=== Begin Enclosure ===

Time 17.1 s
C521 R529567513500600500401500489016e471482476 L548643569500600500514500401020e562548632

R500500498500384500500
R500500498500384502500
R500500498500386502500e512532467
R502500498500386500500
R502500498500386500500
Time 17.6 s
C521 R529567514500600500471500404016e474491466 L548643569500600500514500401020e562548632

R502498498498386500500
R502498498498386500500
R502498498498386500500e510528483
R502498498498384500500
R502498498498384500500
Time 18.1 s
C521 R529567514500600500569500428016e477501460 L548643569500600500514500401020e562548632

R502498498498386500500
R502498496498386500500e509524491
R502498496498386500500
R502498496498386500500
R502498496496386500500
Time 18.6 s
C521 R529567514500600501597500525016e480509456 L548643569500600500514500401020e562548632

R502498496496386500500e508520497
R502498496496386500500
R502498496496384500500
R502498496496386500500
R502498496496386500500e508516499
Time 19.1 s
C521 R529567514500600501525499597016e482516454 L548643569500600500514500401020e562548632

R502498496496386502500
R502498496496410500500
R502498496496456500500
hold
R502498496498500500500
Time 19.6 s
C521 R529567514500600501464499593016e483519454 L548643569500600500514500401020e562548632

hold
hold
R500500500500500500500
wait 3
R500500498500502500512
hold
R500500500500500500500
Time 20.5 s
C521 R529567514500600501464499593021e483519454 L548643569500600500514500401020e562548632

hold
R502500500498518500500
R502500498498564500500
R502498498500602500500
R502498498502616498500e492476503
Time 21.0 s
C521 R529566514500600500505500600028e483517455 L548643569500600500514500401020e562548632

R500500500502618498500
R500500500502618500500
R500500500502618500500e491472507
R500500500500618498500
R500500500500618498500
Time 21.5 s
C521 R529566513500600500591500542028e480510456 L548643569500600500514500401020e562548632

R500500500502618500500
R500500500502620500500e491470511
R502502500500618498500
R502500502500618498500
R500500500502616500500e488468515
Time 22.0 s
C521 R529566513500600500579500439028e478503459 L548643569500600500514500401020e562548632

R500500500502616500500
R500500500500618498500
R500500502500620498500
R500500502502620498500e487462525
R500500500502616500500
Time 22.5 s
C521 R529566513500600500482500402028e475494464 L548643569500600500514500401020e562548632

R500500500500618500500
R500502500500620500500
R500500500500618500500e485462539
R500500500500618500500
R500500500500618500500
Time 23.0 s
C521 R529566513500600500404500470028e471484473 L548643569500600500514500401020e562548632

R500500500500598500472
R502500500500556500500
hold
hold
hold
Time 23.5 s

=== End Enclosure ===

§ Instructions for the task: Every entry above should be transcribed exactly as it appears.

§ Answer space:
Time 17.1 s
C521 R529567513500600500401500489016e471482476 L548643569500600500514500401020e562548632

R500500498500384500500
R500500498500384502500
R500500498500386502500e512532467
R502500498500386500500
R502500498500386500500
Time 17.6 s
C521 R529567514500600500471500404016e474491466 L548643569500600500514500401020e562548632

R502498498498386500500
R502498498498386500500
R502498498498386500500e510528483
R502498498498384500500
R502498498498384500500
Time 18.1 s
C521 R529567514500600500569500428016e477501460 L548643569500600500514500401020e562548632

R502498498498386500500
R502498496498386500500e509524491
R502498496498386500500
R502498496498386500500
R502498496496386500500
Time 18.6 s
C521 R529567514500600501597500525016e480509456 L548643569500600500514500401020e562548632

R502498496496386500500e508520497
R502498496496386500500
R502498496496384500500
R502498496496386500500
R502498496496386500500e508516499
Time 19.1 s
C521 R529567514500600501525499597016e482516454 L548643569500600500514500401020e562548632

R502498496496386502500
R502498496496410500500
R502498496496456500500
hold
R502498496498500500500
Time 19.6 s
C521 R529567514500600501464499593016e483519454 L548643569500600500514500401020e562548632

hold
hold
R500500500500500500500
wait 3
R500500498500502500512
hold
R500500500500500500500
Time 20.5 s
C521 R529567514500600501464499593021e483519454 L548643569500600500514500401020e562548632

hold
R502500500498518500500
R502500498498564500500
R502498498500602500500
R502498498502616498500e492476503
Time 21.0 s
C521 R529566514500600500505500600028e483517455 L548643569500600500514500401020e562548632

R500500500502618498500
R500500500502618500500
R500500500502618500500e491472507
R500500500500618498500
R500500500500618498500
Time 21.5 s
C521 R529566513500600500591500542028e480510456 L548643569500600500514500401020e562548632

R500500500502618500500
R500500500502620500500e491470511
R502502500500618498500
R502500502500618498500
R500500500502616500500e488468515
Time 22.0 s
C521 R529566513500600500579500439028e478503459 L548643569500600500514500401020e562548632

R500500500502616500500
R500500500500618498500
R500500502500620498500
R500500502502620498500e487462525
R500500500502616500500
Time 22.5 s
C521 R529566513500600500482500402028e475494464 L548643569500600500514500401020e562548632

R500500500500618500500
R500502500500620500500
R500500500500618500500e485462539
R500500500500618500500
R500500500500618500500
Time 23.0 s
C521 R529566513500600500404500470028e471484473 L548643569500600500514500401020e562548632

R500500500500598500472
R502500500500556500500
hold
hold
hold
Time 23.5 s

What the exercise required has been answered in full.